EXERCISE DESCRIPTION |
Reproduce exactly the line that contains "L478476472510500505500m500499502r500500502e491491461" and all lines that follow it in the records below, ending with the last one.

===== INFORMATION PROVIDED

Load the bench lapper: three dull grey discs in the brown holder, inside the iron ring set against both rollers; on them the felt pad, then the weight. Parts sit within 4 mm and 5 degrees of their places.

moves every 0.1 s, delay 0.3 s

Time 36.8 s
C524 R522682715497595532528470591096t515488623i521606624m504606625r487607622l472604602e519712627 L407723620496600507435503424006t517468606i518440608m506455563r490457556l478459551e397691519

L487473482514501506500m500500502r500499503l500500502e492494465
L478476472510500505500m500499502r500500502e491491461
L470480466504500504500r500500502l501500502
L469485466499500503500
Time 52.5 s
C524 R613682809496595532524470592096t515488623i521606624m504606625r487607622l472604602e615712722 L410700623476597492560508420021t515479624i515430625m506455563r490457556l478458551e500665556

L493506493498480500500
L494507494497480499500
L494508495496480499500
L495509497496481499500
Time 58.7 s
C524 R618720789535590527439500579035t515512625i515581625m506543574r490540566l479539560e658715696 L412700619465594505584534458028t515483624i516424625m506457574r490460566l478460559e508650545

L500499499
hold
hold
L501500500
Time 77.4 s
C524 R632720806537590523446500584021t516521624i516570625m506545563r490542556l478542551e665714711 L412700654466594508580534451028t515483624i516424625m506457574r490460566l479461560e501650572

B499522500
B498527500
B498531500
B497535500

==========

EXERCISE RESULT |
L478476472510500505500m500499502r500500502e491491461
L470480466504500504500r500500502l501500502
L469485466499500503500
Time 52.5 s
C524 R613682809496595532524470592096t515488623i521606624m504606625r487607622l472604602e615712722 L410700623476597492560508420021t515479624i515430625m506455563r490457556l478458551e500665556

L493506493498480500500
L494507494497480499500
L494508495496480499500
L495509497496481499500
Time 58.7 s
C524 R618720789535590527439500579035t515512625i515581625m506543574r490540566l479539560e658715696 L412700619465594505584534458028t515483624i516424625m506457574r490460566l478460559e508650545

L500499499
hold
hold
L501500500
Time 77.4 s
C524 R632720806537590523446500584021t516521624i516570625m506545563r490542556l478542551e665714711 L412700654466594508580534451028t515483624i516424625m506457574r490460566l479461560e501650572

B499522500
B498527500
B498531500
B497535500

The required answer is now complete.